A heart transplant is performed when there is failure of the left ventricle. Castillo’s case was unique because the failure was on the right. This unusual condition required a novel remedy.
They turned to a relatively new device called the Edwards SAPIEN XT Transcatheter Heart Valve, first introduced in the U.S. in 2011.
The Edwards valve consists of an expandable metal mesh cage with bovine tissue within it that expands and contracts like the heart’s natural valve. It is approved by the Federal Drug Administration for aortic or left valve use, but “there are so few patients with Andres’ right valve problem that research has not been done on use of the Edwards valve on it,” Dr. Bailey said. “This is where the art of medicine can extend the science.”
Source: Edwards LifeSciences Corporation, image of Transcatheter Aortic Valve Replacement (TAVR)
It wasn’t a guaranteed fix and did include some risk. But Castillo, a single father of 11-year-old son Andres Castillo III, said he prayed about it and decided the chance to spend more time with his son was worth the risk.
“Since he was 5 years old, I have been raising him by myself,” Castillo said of his son. “I cherish every day I have with my son. He has made me a better father.”
On Jan. 8, a team of 22 health care professionals at University Hospital inserted the valve into Castillo’s existing bovine valve. The noninvasive procedure used a catheter to push the crimped valve into an expanded balloon.
“You get the equivalent of a new valve without having surgery,” Dr. Bailey said.
Dr. Bailey is cautiously optimistic about Castillo’s prognosis. Before the valve procedure, Castillo’s liver had already begun to fail and other organs were following suit. Dr. Bailey said he is hopeful that treating the right valve will improve his overall health.

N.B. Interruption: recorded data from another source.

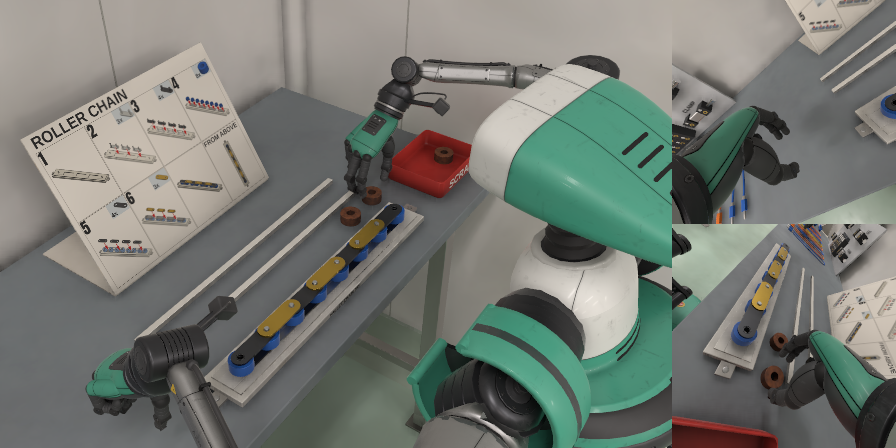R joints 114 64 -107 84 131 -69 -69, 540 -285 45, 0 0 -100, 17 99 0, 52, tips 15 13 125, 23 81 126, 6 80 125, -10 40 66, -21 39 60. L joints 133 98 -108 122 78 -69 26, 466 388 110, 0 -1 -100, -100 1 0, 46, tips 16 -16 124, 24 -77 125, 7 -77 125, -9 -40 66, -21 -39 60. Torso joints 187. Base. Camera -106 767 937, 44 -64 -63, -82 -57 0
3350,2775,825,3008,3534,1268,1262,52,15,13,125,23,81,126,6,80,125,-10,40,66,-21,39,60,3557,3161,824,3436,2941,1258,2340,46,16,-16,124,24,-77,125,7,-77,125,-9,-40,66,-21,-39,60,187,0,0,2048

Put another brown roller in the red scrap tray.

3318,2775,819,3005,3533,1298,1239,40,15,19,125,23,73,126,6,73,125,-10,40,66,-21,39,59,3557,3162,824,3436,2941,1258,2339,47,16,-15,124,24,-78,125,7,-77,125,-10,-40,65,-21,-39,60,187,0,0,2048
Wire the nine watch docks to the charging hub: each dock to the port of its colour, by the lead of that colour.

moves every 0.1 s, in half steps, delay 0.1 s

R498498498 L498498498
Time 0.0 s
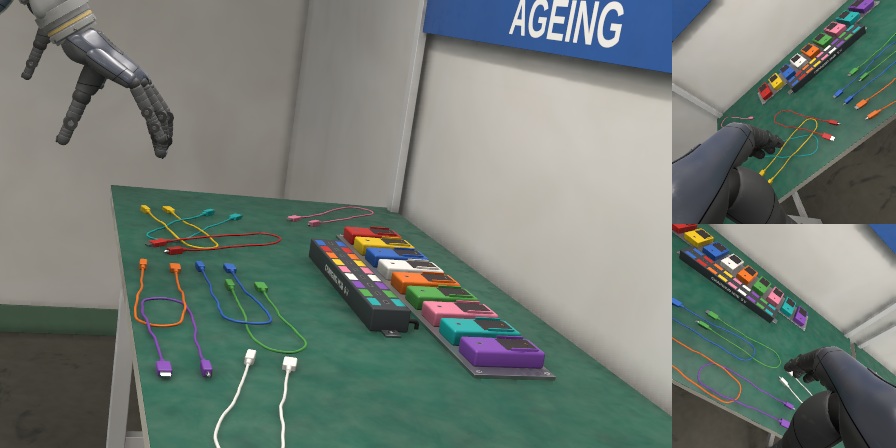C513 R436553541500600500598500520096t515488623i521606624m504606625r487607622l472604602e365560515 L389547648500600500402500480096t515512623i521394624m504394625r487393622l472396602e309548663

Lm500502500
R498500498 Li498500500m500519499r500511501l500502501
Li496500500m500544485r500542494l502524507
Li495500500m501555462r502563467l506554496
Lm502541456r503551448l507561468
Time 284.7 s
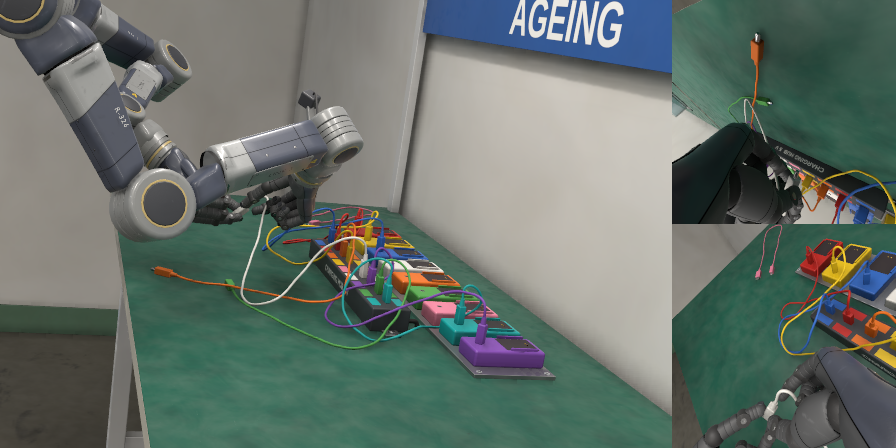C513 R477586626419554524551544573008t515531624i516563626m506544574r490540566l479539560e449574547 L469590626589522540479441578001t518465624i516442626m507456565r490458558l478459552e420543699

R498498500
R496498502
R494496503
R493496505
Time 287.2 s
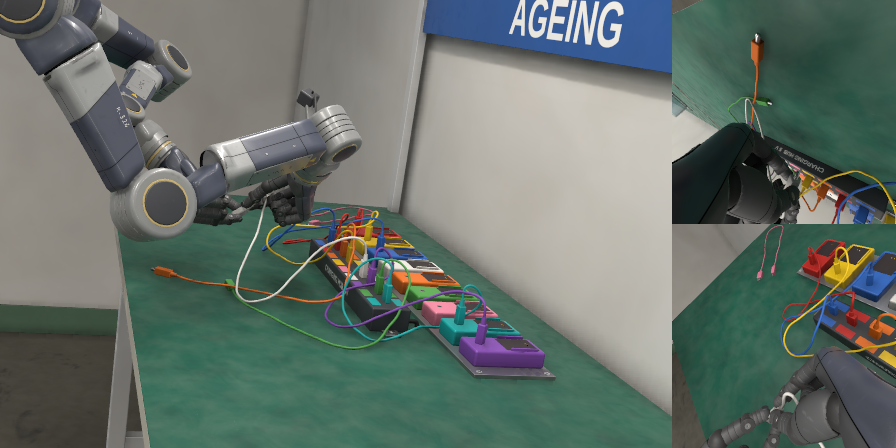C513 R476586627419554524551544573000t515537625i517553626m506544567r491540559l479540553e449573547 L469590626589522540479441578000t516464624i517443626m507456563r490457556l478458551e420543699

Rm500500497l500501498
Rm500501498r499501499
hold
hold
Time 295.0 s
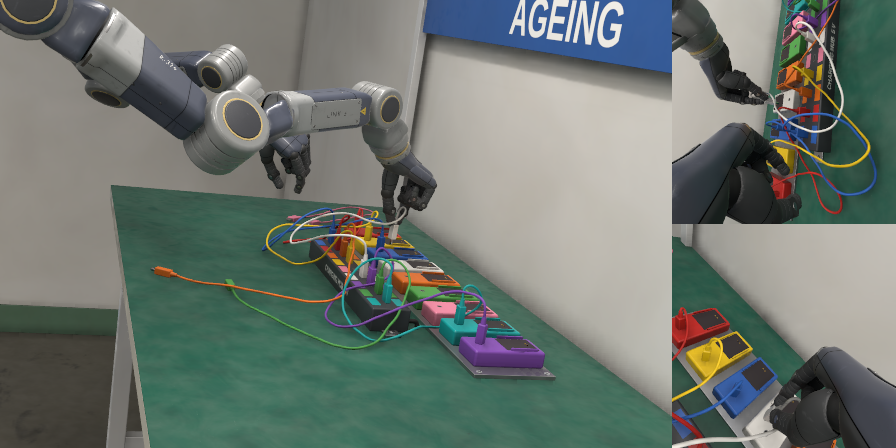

“In all reality, we don’t know. In patients who have had similar problems with their tricuspid valve, this returns them to normal status. The only thing wrong with him was that right valve,” he said.
Castillo still struggles to climb the stairs to his second-floor apartment. Coughing fits interrupt his speech. A collection of prescription pill bottles lines his tabletops. This is his daily life.
Yet his body is getting stronger. Slowly. And his spirituality remains intact—evidenced by the crosses hanging on the wall in his apartment.
“I take life day by day. I take things slow,” he said.
Dr. Carpenter has helped to save Castillo’s life twice in seven years. She’s seen him fight through prolonged hospital stays and multiple health crises. She is confident that with Castillo’s right tricuspid valve repaired, he will be a candidate in the future for a heart transplant.
“Andres told me once that his dream was to see his son graduate from high school,” she said. “I would like him to think bigger than that. I think we can help him be here for even more of his son’s life.”
Castillo has struggled with heart failure his entire life. He knows the struggles aren’t over, but neither is his journey.
He has much to be thankful for, he said, including his family that continues to support him and his doctors who haven’t given up on him.
“Thanks to all of them and to God, I am doing better,” he said. “I believe God wants me to be here. I have been through so much, but, at a time when others may have said I had no options, these doctors worked together to help me. They saved my life.”